Таким образом, еще одним социальным маркером политической катастрофы является феномен относительной социальной депривации, понимаемой как рост убежденности нижних страт общества в социальной несправедливости, выходящий за общественно приемлемые пределы неравенства в рамках группы, что ведет к распаду нации, как социальной общности, и связанной с нацией системы политической власти.
Поворотным моментом развития политической катастрофы является поворот правящих элит к ужесточению политического режима, вплоть до установления диктатуры. Однако во многих случаях именно попытки «укрепить власть» репрессивными мерами стали спусковым механизмом катастрофы.
Реакцией правящей части элиты на нарастание социального кризиса становится ставка на ужесточение политического режима вплоть до диктатуры и практики государственного терроризма.

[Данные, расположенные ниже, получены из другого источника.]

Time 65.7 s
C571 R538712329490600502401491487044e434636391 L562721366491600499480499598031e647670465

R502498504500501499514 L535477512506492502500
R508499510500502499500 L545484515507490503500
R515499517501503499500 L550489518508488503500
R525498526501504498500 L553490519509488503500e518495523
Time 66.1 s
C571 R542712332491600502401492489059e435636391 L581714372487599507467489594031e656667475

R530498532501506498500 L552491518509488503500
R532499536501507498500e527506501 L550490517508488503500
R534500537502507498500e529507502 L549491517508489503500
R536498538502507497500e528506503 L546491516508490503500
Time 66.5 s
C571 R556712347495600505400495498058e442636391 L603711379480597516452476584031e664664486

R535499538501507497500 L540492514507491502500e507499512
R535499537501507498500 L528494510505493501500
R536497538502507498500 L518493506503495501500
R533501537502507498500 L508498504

Вместе с тем, именно усиление властной монополии и «закручивание гаек» не раз становилось спусковым механизмом политических катастроф, провоцирующим внезапный паралич всей вертикали власти, в том числе самих структур «легитимного насилия», которое традиционно считается основой политической власти.
Это показывает, что само по себе непосредственное насилие, даже легитимное, не столько «создает» власть, сколько окончательно разрушает докризисные властные институты и социальные структуры, создавая «институциональный вакуум», в котором обычно в форме гражданских войн и социальных революций создаются новые социальные структуры и новые отношения власти.
Более того, в момент политической катастрофы наличие у властей сколь угодно большого «аппарата легитимного насилия» не гарантирует подчинения, в том числе подчинения субъекту власти самого «аппарата насилия», как это произошло, например, в феврале 1917 года в Российской империи, когда неограниченная власть монарха и главнокомандующего завершилась отречением правящей династии под давлением элит, вышедших из повиновения. Из этого следует, что в данном случае настоящие основания власти, которые рухнули, были связаны не с «аппаратом насилия», а с достаточно тонкими механизмами групповой идентичности, имеющими социокультурную природу.
Характерно, что «легитимное насилие» со стороны власти, регулируемое, в частности, уголовным правом, направлено почти исключительно на маргинальные слои, представляющие для ядра нации, как социальной группы, скорее, внешнюю угрозу.
Непосредственное же «легитимное насилие», направленное против ядра управляемой группы, как правило, разрушает идентификацию группы с политическими элитами, необратимо разрушая основания власти.